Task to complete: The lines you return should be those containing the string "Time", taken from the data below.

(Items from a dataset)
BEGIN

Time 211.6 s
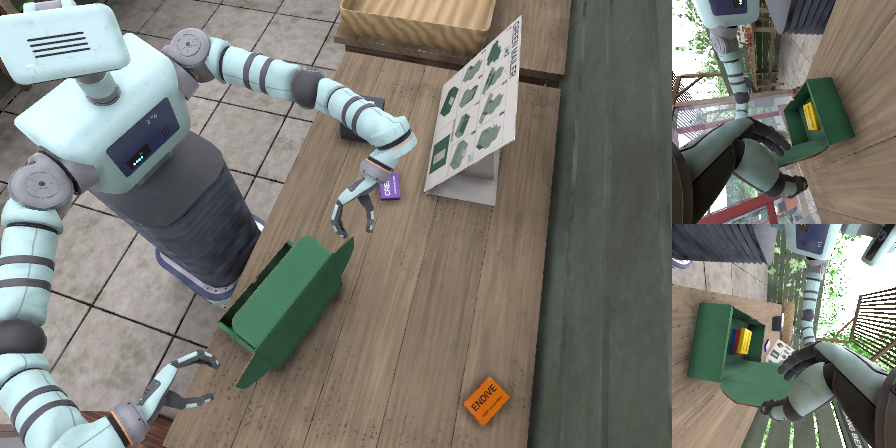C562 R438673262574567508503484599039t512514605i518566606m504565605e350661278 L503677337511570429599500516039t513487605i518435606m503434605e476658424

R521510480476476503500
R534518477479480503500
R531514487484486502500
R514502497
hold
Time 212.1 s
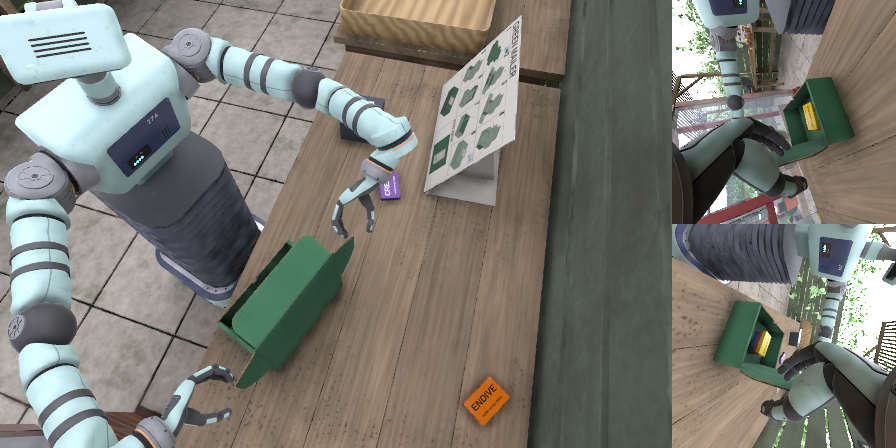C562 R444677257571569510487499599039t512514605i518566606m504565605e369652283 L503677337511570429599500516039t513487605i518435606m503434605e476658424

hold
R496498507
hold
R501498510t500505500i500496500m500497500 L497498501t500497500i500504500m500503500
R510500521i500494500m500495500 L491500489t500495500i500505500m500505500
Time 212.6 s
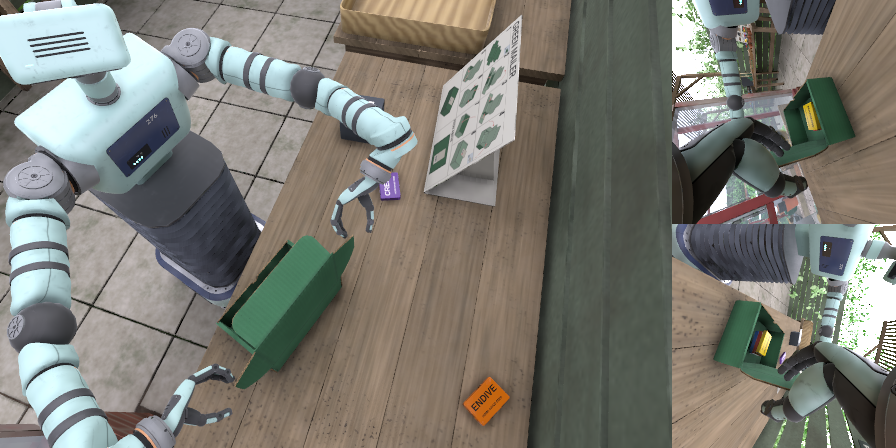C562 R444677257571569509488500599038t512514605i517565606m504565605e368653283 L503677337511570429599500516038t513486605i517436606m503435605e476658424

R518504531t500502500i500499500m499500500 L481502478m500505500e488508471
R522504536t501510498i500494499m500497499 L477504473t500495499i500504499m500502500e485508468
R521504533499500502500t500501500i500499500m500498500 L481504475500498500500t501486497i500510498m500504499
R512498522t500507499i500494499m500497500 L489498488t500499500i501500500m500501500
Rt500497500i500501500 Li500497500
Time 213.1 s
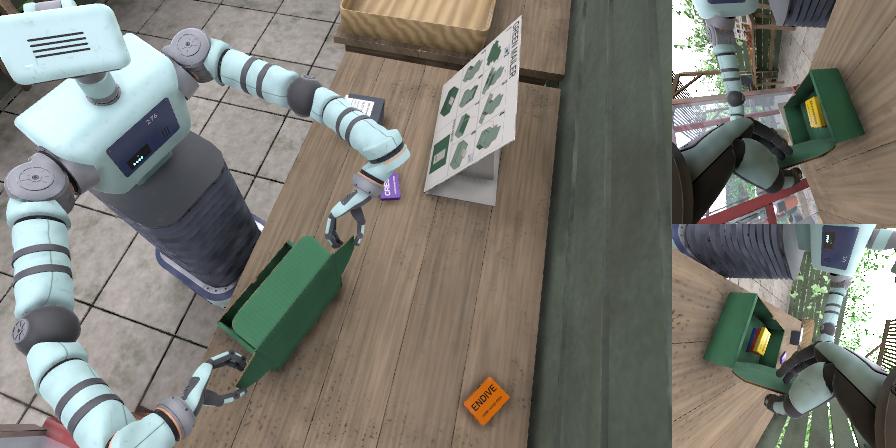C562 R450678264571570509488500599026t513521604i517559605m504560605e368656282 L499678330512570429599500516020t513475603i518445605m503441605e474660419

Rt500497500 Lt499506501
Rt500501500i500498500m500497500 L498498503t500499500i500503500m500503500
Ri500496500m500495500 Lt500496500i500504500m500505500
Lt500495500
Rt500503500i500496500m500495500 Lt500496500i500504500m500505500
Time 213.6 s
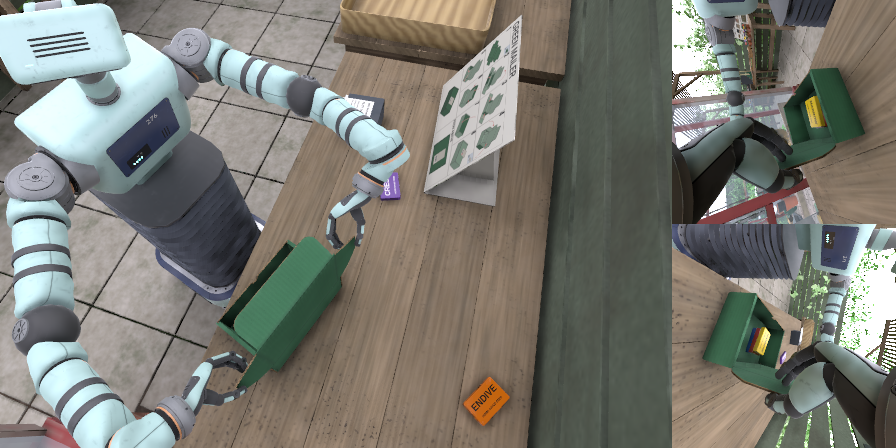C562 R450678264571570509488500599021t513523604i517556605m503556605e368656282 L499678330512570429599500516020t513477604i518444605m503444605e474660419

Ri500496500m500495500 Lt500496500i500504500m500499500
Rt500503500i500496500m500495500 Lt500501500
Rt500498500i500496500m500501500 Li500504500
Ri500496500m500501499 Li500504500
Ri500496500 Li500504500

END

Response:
Time 211.6 s
Time 212.1 s
Time 212.6 s
Time 213.1 s
Time 213.6 s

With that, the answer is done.